The queen watched me. "You never said anything, back then. About our history--"
"What does it matter? The King loves a woman, and you are that woman." I circled around her, and she held herself with grace as she did tension. "He did not need me or want to know what or where you had come from."
She was ambitious and she wanted something. And yet before me, she spoke of past times, dredging memories of a little child who would have drowned in the river behind the little hut in the woods. Her hair had been lighter then--wet blonde that clung to her shoulders as she heaved for air on the riverbank, gasping and coughing but never making a sound otherwise...a child that had been taught to stay quiet and only be seen.
"Do you wish for a contract with me after all these years?" I asked her. I offered once, because she seemed like her life would've been interesting. Because though she had been at death's door, the little girl had seemed no stranger to it, and yet her fingers had held mine so tightly it would've been cruel to just let her go.
"I am different from what I was then."
"Yes," I hummed. "You rejected me then."
"I am...older now. Different."
"Not so. The human soul does not transform too much from when we are children. It is only time and the learnings of other humans that transform your thoughts."
"The things that I've done--"
"Yes," I murmured. I traced the forelock. She shivered, but she did not chase me away. "You've been so evil, haven't you? How much blood have you spilt, how many lives have you ruined? But that doesn't matter to me. I am glad that you have welcomed me. My answer is 'yes'. Is yours 'yes' as well?"
She hesitated, so I breathed a ghost of a breath into her ear.
At once, she flushed, curling away. "You-!"
I laughed, cackling away. "You only have to say one word. I will take you as I have him." Her reddening face was amusing. "Of course I mean it in contract. I am no romantic or sexual being unless you wish that of me."
"Do not mock me. It is...I am unused to directness. In the courts, our language is built upon traps and schemes."
"How inefficient," I said. "I will tell you directly. For our contract, I want but one thing."
"If you wish my heart--" Already she had her trembling hands at the laces of the back of her dress, but I slid to the puppy again and swept it into my arms. I stroked the back of its head lovingly.
"I will take this little one for our contract," I said. "I have grown fond of it. I will tame it yet."
She looked at me, as if frozen, confused.
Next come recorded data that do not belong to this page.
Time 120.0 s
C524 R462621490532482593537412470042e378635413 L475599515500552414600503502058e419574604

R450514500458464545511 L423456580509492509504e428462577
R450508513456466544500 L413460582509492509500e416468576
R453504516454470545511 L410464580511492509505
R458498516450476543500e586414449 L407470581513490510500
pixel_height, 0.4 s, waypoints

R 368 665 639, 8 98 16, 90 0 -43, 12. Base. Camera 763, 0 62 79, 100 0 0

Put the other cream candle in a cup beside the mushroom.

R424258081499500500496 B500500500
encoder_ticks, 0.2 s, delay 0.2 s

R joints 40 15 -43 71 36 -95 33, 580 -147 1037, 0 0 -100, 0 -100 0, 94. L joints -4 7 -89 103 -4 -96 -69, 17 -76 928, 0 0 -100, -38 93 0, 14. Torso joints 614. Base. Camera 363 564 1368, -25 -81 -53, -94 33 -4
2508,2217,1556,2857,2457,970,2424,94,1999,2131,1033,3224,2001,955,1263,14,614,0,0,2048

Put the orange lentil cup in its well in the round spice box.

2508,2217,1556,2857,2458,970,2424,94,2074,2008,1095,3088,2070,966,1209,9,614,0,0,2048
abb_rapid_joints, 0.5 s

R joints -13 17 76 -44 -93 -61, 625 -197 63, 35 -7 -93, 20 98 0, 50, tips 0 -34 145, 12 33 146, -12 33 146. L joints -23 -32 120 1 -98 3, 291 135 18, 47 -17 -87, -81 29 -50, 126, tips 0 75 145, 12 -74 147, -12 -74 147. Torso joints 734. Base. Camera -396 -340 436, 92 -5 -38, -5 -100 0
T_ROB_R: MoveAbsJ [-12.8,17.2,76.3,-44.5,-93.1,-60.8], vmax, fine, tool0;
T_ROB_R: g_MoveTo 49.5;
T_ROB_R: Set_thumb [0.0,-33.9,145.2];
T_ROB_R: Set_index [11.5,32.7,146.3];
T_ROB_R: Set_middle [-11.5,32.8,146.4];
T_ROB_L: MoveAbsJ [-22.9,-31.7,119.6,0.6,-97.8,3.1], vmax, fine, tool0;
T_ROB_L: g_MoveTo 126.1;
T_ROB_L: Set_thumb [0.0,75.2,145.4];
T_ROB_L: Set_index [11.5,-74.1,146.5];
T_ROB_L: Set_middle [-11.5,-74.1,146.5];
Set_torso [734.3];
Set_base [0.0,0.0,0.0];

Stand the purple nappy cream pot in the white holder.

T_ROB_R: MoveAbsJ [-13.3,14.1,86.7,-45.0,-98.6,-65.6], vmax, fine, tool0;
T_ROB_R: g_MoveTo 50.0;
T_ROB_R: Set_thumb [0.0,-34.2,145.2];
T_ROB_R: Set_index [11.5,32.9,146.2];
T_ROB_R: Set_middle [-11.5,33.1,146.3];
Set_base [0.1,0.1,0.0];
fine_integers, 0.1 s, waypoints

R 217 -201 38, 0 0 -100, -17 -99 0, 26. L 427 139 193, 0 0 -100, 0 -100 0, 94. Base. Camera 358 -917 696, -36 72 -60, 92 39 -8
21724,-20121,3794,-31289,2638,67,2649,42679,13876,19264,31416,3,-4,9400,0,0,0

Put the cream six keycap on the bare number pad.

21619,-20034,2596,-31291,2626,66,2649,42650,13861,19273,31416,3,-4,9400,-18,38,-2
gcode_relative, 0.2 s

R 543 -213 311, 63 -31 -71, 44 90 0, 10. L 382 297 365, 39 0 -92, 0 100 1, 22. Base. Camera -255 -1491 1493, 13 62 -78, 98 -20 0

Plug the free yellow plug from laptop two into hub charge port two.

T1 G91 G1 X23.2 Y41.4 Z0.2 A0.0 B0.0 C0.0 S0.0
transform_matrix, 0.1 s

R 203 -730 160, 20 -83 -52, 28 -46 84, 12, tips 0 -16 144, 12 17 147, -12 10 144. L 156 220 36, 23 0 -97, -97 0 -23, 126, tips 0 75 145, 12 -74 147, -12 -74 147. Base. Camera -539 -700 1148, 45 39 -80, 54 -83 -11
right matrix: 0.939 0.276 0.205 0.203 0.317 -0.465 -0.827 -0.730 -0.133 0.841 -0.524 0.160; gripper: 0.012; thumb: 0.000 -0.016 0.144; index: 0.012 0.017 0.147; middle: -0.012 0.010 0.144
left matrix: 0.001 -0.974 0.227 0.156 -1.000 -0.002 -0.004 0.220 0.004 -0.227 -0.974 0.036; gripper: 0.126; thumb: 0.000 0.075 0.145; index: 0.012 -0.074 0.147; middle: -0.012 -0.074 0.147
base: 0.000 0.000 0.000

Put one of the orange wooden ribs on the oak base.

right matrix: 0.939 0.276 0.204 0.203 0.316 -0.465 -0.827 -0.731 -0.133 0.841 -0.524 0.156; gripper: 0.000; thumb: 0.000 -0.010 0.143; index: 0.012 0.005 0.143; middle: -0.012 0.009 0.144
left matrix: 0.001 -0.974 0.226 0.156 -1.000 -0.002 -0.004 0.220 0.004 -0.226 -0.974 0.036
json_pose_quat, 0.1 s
The queen for a moment became the same girl she had been decades ago, before she regained herself. "Just the puppy?"
"You wish to give me more?" I asked. Lazily, I swept my wrist into a circle, and the magic began to form. Laces and patterns and webs that mirrored her finery, and it swept around her.
"No, just... What you required of him--"
"He wished for glory. A kingdom. A legacy. A life's purpose." Already, I had spent too much time here. I watched as they spun, smaller and smaller, and flicked my wrist. It came into my palm, and I offered it to her--a beautiful necklace befitting a royal, for this queen wore no jewelry except for her protection rings. "And what you wish of me simply is companionship. It is an even trade, my Queen."
Like for like, as fickle as we spirits are.
And so, though my King had spent decades vying for her favour, I had achieved one thing he never had. On that eve, she smiled at me, brilliantly, and so I learned to smile back.
The king was not smiling when he found out.